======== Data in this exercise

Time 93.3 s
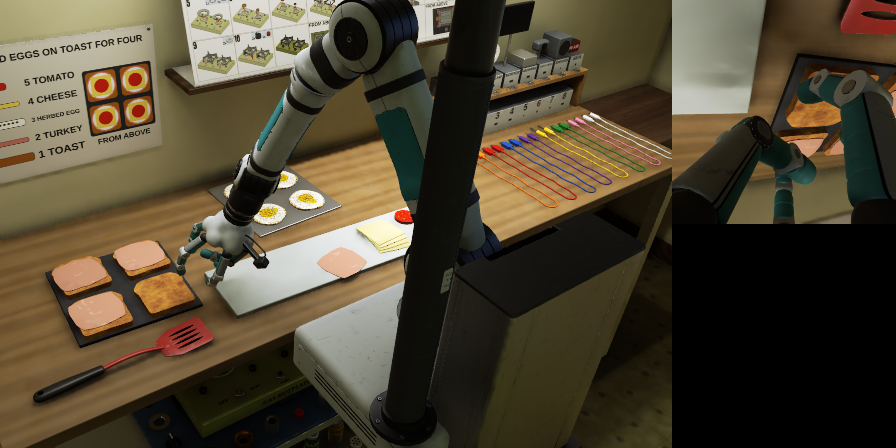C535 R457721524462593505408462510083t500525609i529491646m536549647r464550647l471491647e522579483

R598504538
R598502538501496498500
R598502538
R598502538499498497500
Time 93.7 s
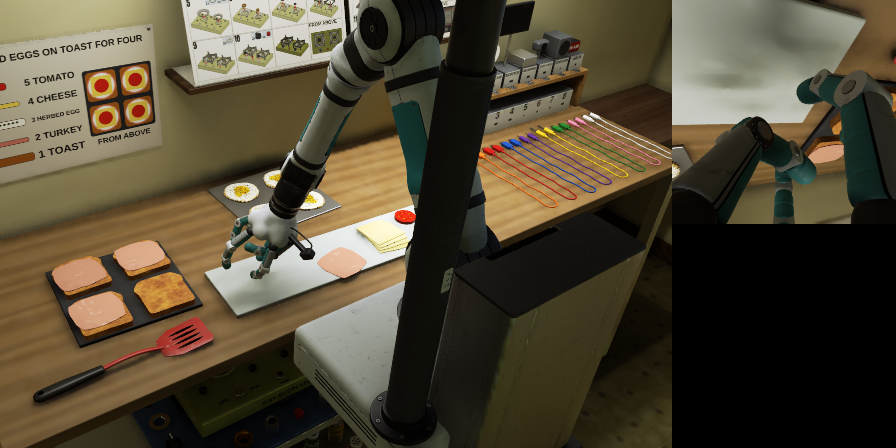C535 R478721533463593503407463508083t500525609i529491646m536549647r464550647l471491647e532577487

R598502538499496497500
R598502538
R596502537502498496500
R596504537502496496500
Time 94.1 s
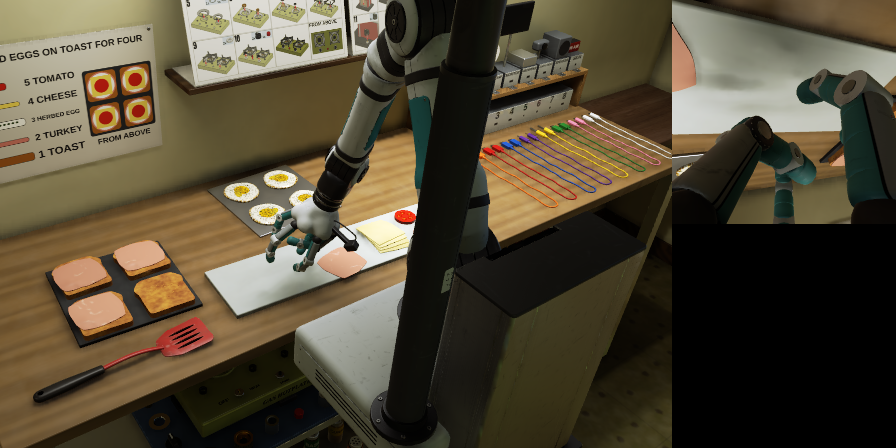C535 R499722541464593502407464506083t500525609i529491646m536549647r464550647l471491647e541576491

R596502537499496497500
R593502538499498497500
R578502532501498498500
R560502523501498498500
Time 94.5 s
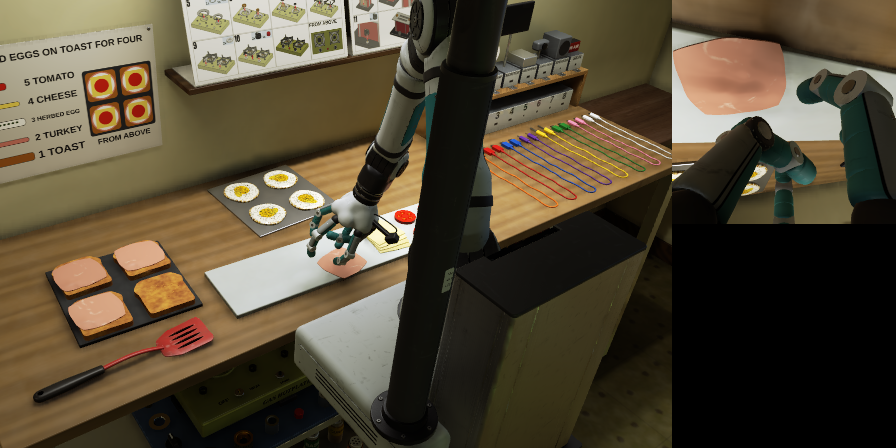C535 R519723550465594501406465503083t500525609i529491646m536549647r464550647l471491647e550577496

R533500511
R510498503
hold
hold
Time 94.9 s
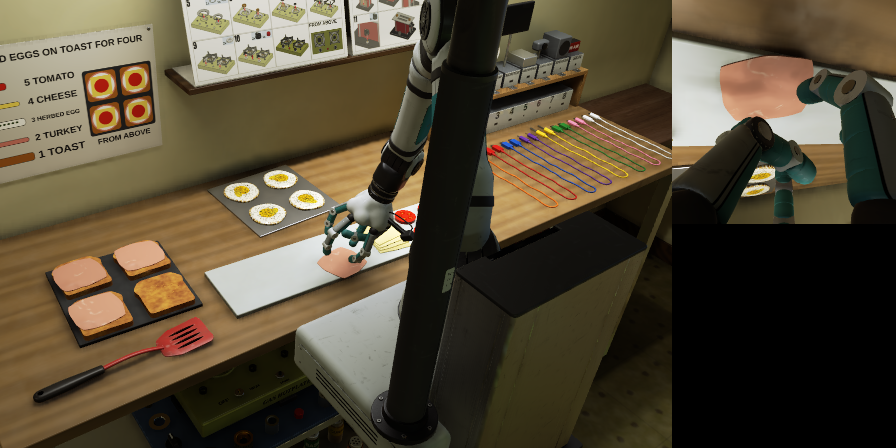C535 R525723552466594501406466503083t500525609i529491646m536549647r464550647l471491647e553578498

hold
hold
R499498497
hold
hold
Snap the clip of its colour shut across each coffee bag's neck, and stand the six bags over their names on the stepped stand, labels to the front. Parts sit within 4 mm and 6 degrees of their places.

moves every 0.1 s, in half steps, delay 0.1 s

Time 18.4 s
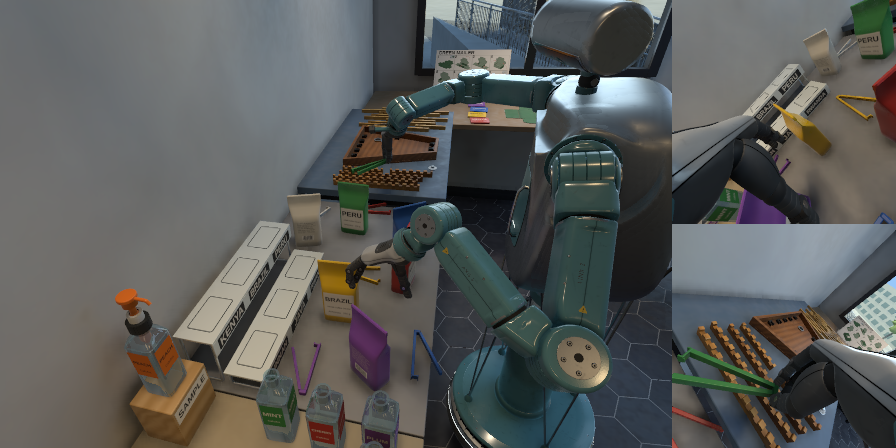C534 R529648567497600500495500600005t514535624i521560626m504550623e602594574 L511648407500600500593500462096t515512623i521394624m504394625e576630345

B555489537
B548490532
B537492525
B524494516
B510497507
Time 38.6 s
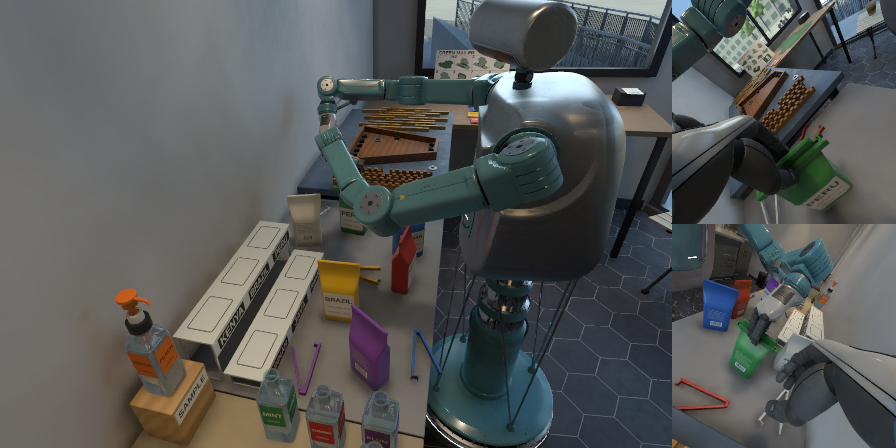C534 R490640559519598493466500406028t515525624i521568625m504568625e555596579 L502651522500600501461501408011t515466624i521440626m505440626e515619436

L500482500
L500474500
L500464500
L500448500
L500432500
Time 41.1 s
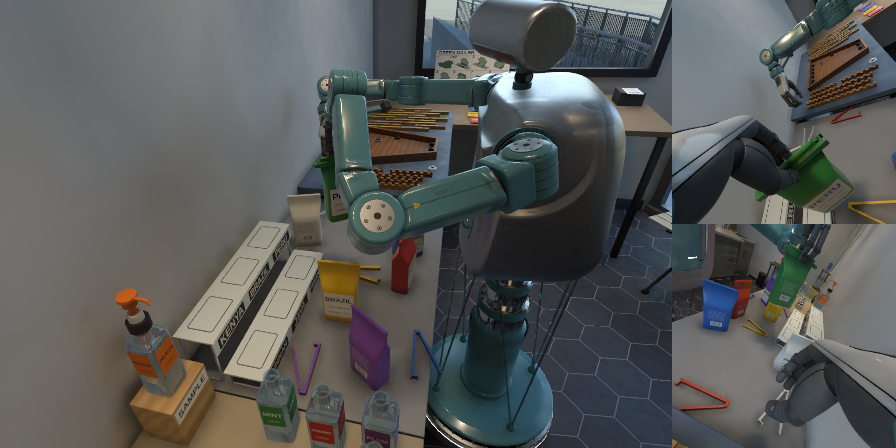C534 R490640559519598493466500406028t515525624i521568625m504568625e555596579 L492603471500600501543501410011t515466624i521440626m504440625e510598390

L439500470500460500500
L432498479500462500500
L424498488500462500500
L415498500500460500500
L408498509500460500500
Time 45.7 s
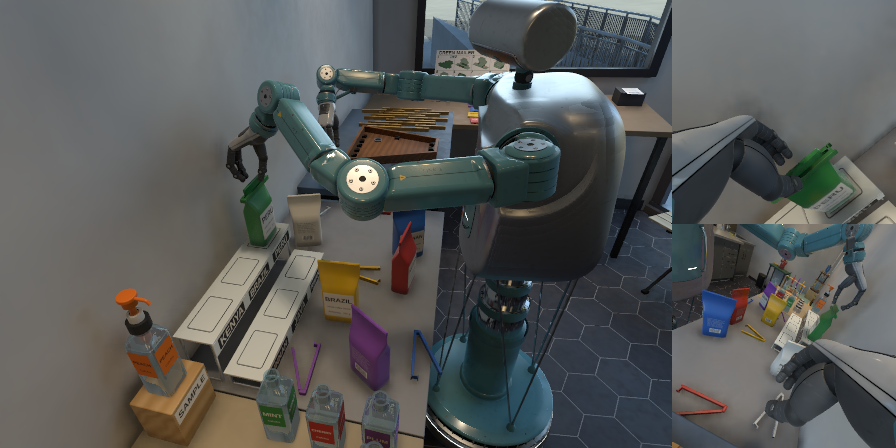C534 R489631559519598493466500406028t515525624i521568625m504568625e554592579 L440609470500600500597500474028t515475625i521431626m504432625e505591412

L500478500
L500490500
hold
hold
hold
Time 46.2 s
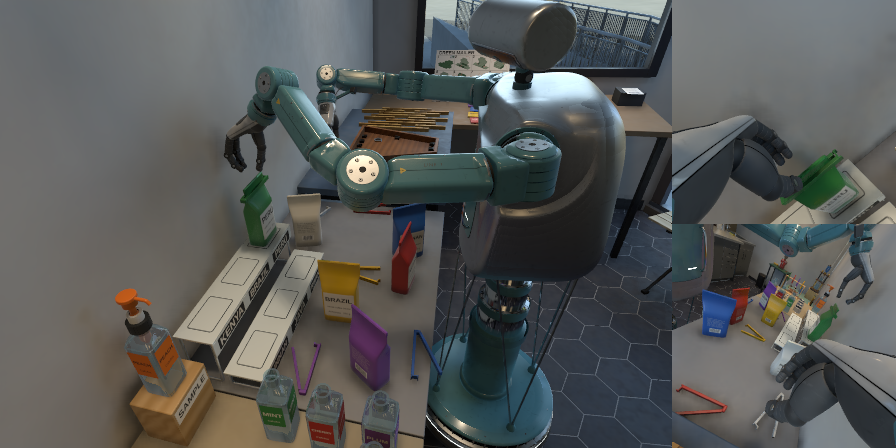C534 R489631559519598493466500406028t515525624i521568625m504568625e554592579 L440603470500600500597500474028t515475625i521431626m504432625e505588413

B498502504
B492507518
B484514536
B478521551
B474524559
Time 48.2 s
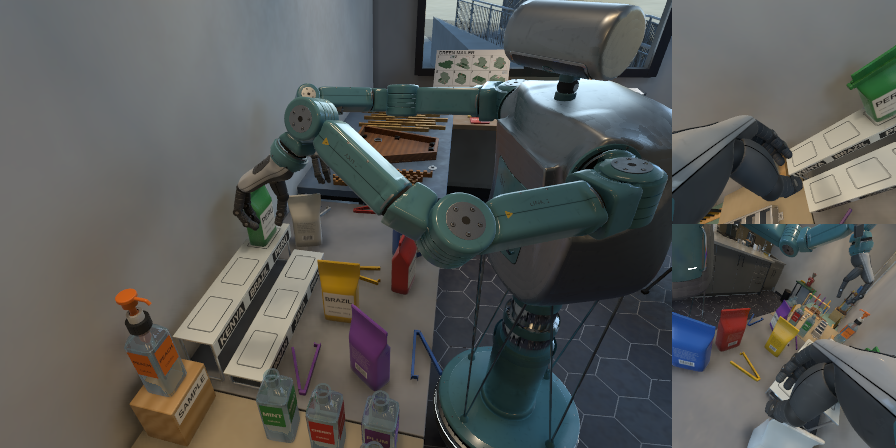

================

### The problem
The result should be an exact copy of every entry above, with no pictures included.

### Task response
Time 93.3 s
C535 R457721524462593505408462510083t500525609i529491646m536549647r464550647l471491647e522579483

R598504538
R598502538501496498500
R598502538
R598502538499498497500
Time 93.7 s
C535 R478721533463593503407463508083t500525609i529491646m536549647r464550647l471491647e532577487

R598502538499496497500
R598502538
R596502537502498496500
R596504537502496496500
Time 94.1 s
C535 R499722541464593502407464506083t500525609i529491646m536549647r464550647l471491647e541576491

R596502537499496497500
R593502538499498497500
R578502532501498498500
R560502523501498498500
Time 94.5 s
C535 R519723550465594501406465503083t500525609i529491646m536549647r464550647l471491647e550577496

R533500511
R510498503
hold
hold
Time 94.9 s
C535 R525723552466594501406466503083t500525609i529491646m536549647r464550647l471491647e553578498

hold
hold
R499498497
hold
hold
Snap the clip of its colour shut across each coffee bag's neck, and stand the six bags over their names on the stepped stand, labels to the front. Parts sit within 4 mm and 6 degrees of their places.

moves every 0.1 s, in half steps, delay 0.1 s

Time 18.4 s
C534 R529648567497600500495500600005t514535624i521560626m504550623e602594574 L511648407500600500593500462096t515512623i521394624m504394625e576630345

B555489537
B548490532
B537492525
B524494516
B510497507
Time 38.6 s
C534 R490640559519598493466500406028t515525624i521568625m504568625e555596579 L502651522500600501461501408011t515466624i521440626m505440626e515619436

L500482500
L500474500
L500464500
L500448500
L500432500
Time 41.1 s
C534 R490640559519598493466500406028t515525624i521568625m504568625e555596579 L492603471500600501543501410011t515466624i521440626m504440625e510598390

L439500470500460500500
L432498479500462500500
L424498488500462500500
L415498500500460500500
L408498509500460500500
Time 45.7 s
C534 R489631559519598493466500406028t515525624i521568625m504568625e554592579 L440609470500600500597500474028t515475625i521431626m504432625e505591412

L500478500
L500490500
hold
hold
hold
Time 46.2 s
C534 R489631559519598493466500406028t515525624i521568625m504568625e554592579 L440603470500600500597500474028t515475625i521431626m504432625e505588413

B498502504
B492507518
B484514536
B478521551
B474524559
Time 48.2 s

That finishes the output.